Sigh… No, she did not say it was a rip off of DS9. The Roddenberrys do not work that way. (Don’t ask me how I know, I just know.) Sorry the interview isn’t on YouTube, but you maybe able to find it on http://www.startrek.com That’s where I think I read it, at least. Just look up Majel Barrett. When I get the time I’ll look for it, if you don’t find it first, and post it.
I tell people I’m a science fiction fan not a Star Trek or B5 fan. When I first started watching DS9 and B5 I liked them both. I thought the opening 2-hour episode of DS9 was better than the first Babylon 5 but the similarities seemed pretty obvious after a few B5 episodes so I kind of assumed B5 was a rip of DS9. I wasn’t using the internet much at the time and I didn’t try to research it and didn’t particularly care. After a few months I decided I liked them both but B5 a little more and didn’t care if it was a rip.
It wasn’t until 1999 that I started using the internet for stuff that wasn’t work related and learned about the controversy. It had seemed kind of odd to me that B5 was so much more cohesive to be a rip of something else.

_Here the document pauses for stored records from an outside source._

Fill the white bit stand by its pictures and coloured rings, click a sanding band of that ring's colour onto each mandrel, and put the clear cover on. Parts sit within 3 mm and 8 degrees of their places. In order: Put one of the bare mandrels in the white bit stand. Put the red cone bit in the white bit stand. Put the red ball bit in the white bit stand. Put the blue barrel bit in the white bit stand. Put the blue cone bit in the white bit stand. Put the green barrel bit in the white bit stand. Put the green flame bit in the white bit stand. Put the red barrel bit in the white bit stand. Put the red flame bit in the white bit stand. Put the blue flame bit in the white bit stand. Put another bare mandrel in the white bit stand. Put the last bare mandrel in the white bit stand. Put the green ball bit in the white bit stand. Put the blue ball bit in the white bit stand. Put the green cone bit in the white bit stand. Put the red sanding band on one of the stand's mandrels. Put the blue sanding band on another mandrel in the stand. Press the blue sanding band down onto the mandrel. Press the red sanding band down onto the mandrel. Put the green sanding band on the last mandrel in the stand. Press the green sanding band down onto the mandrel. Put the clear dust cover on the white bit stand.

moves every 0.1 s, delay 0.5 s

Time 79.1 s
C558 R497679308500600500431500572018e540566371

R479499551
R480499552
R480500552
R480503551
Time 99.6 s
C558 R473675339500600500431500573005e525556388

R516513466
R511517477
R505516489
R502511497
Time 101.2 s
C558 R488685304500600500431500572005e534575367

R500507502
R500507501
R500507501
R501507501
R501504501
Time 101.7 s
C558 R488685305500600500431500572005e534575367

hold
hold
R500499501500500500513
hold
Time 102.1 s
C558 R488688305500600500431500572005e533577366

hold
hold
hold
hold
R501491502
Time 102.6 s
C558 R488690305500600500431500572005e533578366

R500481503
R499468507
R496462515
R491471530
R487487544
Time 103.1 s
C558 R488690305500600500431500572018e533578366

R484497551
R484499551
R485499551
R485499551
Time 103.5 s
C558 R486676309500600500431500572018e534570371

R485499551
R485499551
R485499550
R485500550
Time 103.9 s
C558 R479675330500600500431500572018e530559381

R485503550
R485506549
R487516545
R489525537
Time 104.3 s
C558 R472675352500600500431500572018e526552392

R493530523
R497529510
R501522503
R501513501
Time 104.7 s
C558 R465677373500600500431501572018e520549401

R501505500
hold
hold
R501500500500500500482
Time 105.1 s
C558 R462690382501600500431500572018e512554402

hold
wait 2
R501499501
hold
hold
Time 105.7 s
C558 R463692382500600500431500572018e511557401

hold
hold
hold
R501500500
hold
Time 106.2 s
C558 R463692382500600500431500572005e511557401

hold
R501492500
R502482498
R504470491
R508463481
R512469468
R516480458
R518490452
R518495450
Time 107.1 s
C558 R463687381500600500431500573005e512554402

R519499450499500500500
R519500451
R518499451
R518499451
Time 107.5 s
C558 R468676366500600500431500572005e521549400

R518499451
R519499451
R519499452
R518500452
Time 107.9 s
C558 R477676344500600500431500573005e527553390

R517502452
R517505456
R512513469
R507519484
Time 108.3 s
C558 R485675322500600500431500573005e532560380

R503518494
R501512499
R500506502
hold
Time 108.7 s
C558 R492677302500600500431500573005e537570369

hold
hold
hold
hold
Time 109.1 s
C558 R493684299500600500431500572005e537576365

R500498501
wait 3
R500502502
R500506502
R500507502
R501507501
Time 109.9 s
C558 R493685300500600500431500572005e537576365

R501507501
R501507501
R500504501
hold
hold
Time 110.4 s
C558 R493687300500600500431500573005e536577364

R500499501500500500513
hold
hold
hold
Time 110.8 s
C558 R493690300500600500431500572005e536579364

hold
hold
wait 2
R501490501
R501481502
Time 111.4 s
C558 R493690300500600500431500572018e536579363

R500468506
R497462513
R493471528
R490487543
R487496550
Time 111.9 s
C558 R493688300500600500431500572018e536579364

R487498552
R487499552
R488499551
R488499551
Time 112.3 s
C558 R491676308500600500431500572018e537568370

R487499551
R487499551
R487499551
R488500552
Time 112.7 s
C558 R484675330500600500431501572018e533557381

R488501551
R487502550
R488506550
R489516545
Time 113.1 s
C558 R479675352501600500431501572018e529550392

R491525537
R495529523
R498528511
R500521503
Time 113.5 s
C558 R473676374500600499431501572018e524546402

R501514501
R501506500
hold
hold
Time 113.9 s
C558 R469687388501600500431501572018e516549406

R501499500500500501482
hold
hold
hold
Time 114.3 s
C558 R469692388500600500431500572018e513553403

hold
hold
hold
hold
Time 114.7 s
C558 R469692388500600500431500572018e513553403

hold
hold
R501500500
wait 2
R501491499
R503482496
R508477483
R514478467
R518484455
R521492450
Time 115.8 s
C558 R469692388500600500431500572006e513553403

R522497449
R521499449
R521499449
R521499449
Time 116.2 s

JMS seems to be a lot less pissed off than I would be under the circumstances but from my point of view it was two really good shows derived from the same source.
And I couldn’t get the Mirror, Mirror derived shows outside of the Star Trek universe. That is one of my fave TOS episodes as my avatar implies. LOL
I just found this Mriana:
.none other than Majel Barrett Roddenberry has gone on record at conventions, including Toronto Trek and the recent Wolf 359 convention, as saying that BABYLON 5 was “the only other intelligent science fiction series out there” besides the ST shows, and urged ST fans to support it.
FWIW, I’m a fan of B5, TOS and TNG more than the other shows. Haven’t seen stuff in the last few years, so I’m a bit behind the times. B5 had a pretty terrible pilot episode; the writing from JMS is uneven. But at his best, he wrote some of the best SF on film. At his worst ... eeeeh, not so good. The great thing about B5 is that it was a single storyline, prepared in advance and worked out onscreen. It wasn’t just a bunch of basically independent episodes, like TOS and TNG, great though those were. Unfortunately the story lost steam after year three. This is basically because the last couple of years were near things. They almost didn’t get renewed, and so I think that JMS was trying to shoehorn in the important stuff before the third and fourth year ended. When he got picked up again for the full term, it’s as though he didn’t quite have the gas to get it properly finished.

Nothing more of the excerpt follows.